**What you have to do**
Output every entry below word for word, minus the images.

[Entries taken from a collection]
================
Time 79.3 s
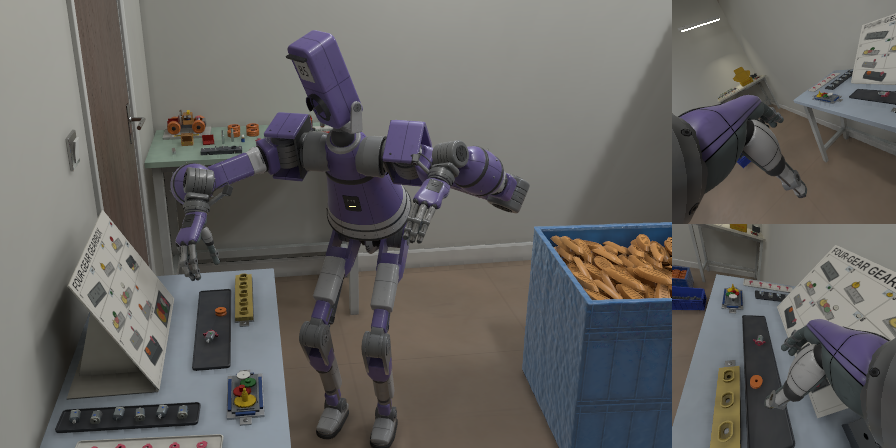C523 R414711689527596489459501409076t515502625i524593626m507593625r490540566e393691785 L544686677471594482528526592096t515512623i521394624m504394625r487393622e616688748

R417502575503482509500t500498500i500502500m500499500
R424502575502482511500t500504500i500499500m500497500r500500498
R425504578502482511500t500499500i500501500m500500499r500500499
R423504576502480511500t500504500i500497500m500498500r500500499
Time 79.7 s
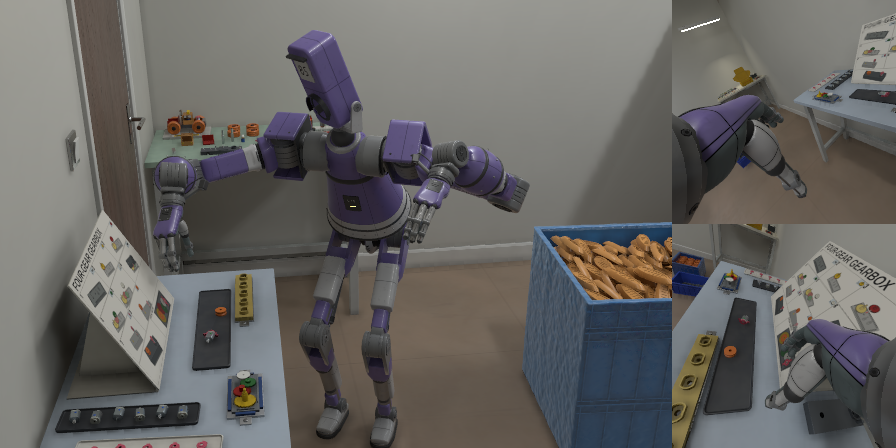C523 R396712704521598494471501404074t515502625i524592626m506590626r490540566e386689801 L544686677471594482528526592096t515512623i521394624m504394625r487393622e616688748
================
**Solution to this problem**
Time 79.3 s
C523 R414711689527596489459501409076t515502625i524593626m507593625r490540566e393691785 L544686677471594482528526592096t515512623i521394624m504394625r487393622e616688748

R417502575503482509500t500498500i500502500m500499500
R424502575502482511500t500504500i500499500m500497500r500500498
R425504578502482511500t500499500i500501500m500500499r500500499
R423504576502480511500t500504500i500497500m500498500r500500499
Time 79.7 s
C523 R396712704521598494471501404074t515502625i524592626m506590626r490540566e386689801 L544686677471594482528526592096t515512623i521394624m504394625r487393622e616688748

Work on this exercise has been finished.